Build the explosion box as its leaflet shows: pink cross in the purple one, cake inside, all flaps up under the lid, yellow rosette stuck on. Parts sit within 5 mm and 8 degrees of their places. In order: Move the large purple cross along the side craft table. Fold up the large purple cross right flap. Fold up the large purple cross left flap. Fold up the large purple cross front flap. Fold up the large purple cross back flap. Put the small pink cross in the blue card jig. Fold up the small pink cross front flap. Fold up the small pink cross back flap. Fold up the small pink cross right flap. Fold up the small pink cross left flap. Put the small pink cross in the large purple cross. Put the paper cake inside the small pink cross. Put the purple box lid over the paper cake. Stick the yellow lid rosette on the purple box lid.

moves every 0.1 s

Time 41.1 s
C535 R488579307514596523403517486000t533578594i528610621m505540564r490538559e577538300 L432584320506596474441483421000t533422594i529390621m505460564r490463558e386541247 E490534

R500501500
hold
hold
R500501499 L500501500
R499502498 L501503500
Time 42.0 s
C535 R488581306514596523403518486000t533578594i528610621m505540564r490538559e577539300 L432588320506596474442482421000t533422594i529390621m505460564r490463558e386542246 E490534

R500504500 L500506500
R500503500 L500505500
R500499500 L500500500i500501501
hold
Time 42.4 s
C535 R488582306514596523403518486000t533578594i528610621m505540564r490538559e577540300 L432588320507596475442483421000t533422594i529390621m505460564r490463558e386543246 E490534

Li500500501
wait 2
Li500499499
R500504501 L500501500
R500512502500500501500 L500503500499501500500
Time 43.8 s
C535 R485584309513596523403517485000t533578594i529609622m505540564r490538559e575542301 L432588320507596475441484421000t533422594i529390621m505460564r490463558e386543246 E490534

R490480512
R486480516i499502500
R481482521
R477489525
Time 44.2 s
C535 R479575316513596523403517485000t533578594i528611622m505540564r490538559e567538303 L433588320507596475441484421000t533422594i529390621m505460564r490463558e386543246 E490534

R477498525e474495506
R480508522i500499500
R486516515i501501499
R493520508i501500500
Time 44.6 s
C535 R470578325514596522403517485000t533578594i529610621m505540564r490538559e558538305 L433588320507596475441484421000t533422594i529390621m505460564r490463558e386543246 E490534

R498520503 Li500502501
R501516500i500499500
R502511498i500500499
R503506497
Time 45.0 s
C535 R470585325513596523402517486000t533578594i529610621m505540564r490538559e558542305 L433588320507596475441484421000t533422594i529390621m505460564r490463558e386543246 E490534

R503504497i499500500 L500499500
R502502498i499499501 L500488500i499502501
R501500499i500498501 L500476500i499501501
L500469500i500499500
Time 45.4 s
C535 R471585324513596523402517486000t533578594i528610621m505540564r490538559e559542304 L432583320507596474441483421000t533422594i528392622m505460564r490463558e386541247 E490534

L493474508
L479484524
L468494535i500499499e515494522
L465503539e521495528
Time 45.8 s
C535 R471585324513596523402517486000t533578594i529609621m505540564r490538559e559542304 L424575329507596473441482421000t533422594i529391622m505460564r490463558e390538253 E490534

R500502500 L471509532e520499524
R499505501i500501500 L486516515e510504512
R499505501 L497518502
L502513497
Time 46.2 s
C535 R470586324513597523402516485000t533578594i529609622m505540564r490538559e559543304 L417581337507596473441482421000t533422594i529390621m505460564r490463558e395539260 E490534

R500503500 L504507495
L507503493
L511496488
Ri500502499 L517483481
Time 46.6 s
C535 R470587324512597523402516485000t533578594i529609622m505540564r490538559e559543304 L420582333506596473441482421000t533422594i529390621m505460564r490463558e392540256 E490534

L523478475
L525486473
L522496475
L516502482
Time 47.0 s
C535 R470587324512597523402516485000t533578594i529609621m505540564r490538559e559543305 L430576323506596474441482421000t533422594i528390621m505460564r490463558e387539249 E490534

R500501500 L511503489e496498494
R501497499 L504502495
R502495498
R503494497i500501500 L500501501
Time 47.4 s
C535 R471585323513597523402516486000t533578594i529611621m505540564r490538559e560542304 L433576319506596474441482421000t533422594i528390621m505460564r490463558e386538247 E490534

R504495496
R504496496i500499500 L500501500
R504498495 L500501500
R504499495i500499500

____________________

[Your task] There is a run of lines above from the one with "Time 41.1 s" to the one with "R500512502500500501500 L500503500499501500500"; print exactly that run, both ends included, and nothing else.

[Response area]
Time 41.1 s
C535 R488579307514596523403517486000t533578594i528610621m505540564r490538559e577538300 L432584320506596474441483421000t533422594i529390621m505460564r490463558e386541247 E490534

R500501500
hold
hold
R500501499 L500501500
R499502498 L501503500
Time 42.0 s
C535 R488581306514596523403518486000t533578594i528610621m505540564r490538559e577539300 L432588320506596474442482421000t533422594i529390621m505460564r490463558e386542246 E490534

R500504500 L500506500
R500503500 L500505500
R500499500 L500500500i500501501
hold
Time 42.4 s
C535 R488582306514596523403518486000t533578594i528610621m505540564r490538559e577540300 L432588320507596475442483421000t533422594i529390621m505460564r490463558e386543246 E490534

Li500500501
wait 2
Li500499499
R500504501 L500501500
R500512502500500501500 L500503500499501500500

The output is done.